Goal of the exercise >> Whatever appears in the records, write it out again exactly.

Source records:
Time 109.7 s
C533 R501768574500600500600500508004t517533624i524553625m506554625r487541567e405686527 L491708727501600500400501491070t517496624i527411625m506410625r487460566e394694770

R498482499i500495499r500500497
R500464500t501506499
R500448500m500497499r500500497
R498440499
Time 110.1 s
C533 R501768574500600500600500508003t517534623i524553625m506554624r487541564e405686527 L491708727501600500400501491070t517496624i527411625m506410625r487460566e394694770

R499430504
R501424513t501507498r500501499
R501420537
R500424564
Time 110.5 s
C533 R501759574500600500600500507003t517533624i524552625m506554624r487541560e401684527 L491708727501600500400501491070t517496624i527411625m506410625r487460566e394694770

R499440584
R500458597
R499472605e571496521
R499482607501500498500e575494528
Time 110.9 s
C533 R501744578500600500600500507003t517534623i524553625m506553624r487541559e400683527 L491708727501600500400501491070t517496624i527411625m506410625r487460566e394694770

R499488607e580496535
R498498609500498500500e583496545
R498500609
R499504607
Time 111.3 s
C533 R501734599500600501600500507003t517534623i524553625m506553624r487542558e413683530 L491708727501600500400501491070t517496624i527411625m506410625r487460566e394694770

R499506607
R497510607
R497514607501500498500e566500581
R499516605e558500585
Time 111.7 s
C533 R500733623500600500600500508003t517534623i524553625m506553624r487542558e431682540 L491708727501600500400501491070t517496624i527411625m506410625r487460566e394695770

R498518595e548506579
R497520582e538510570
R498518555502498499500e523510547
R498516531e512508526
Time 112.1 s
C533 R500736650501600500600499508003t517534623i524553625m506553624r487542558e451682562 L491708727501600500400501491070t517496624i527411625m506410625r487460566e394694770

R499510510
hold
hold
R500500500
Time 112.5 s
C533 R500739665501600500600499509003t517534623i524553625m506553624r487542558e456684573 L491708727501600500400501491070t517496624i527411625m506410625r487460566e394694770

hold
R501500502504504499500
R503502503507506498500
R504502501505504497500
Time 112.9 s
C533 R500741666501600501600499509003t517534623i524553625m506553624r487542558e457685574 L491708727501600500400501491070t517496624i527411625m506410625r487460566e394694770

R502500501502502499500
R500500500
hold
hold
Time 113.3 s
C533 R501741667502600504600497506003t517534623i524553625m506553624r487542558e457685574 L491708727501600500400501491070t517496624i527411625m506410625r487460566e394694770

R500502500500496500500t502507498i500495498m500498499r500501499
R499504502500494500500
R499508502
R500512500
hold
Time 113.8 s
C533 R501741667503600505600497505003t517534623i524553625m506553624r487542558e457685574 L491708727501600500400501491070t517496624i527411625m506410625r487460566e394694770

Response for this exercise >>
Time 109.7 s
C533 R501768574500600500600500508004t517533624i524553625m506554625r487541567e405686527 L491708727501600500400501491070t517496624i527411625m506410625r487460566e394694770

R498482499i500495499r500500497
R500464500t501506499
R500448500m500497499r500500497
R498440499
Time 110.1 s
C533 R501768574500600500600500508003t517534623i524553625m506554624r487541564e405686527 L491708727501600500400501491070t517496624i527411625m506410625r487460566e394694770

R499430504
R501424513t501507498r500501499
R501420537
R500424564
Time 110.5 s
C533 R501759574500600500600500507003t517533624i524552625m506554624r487541560e401684527 L491708727501600500400501491070t517496624i527411625m506410625r487460566e394694770

R499440584
R500458597
R499472605e571496521
R499482607501500498500e575494528
Time 110.9 s
C533 R501744578500600500600500507003t517534623i524553625m506553624r487541559e400683527 L491708727501600500400501491070t517496624i527411625m506410625r487460566e394694770

R499488607e580496535
R498498609500498500500e583496545
R498500609
R499504607
Time 111.3 s
C533 R501734599500600501600500507003t517534623i524553625m506553624r487542558e413683530 L491708727501600500400501491070t517496624i527411625m506410625r487460566e394694770

R499506607
R497510607
R497514607501500498500e566500581
R499516605e558500585
Time 111.7 s
C533 R500733623500600500600500508003t517534623i524553625m506553624r487542558e431682540 L491708727501600500400501491070t517496624i527411625m506410625r487460566e394695770

R498518595e548506579
R497520582e538510570
R498518555502498499500e523510547
R498516531e512508526
Time 112.1 s
C533 R500736650501600500600499508003t517534623i524553625m506553624r487542558e451682562 L491708727501600500400501491070t517496624i527411625m506410625r487460566e394694770

R499510510
hold
hold
R500500500
Time 112.5 s
C533 R500739665501600500600499509003t517534623i524553625m506553624r487542558e456684573 L491708727501600500400501491070t517496624i527411625m506410625r487460566e394694770

hold
R501500502504504499500
R503502503507506498500
R504502501505504497500
Time 112.9 s
C533 R500741666501600501600499509003t517534623i524553625m506553624r487542558e457685574 L491708727501600500400501491070t517496624i527411625m506410625r487460566e394694770

R502500501502502499500
R500500500
hold
hold
Time 113.3 s
C533 R501741667502600504600497506003t517534623i524553625m506553624r487542558e457685574 L491708727501600500400501491070t517496624i527411625m506410625r487460566e394694770

R500502500500496500500t502507498i500495498m500498499r500501499
R499504502500494500500
R499508502
R500512500
hold
Time 113.8 s
C533 R501741667503600505600497505003t517534623i524553625m506553624r487542558e457685574 L491708727501600500400501491070t517496624i527411625m506410625r487460566e394694770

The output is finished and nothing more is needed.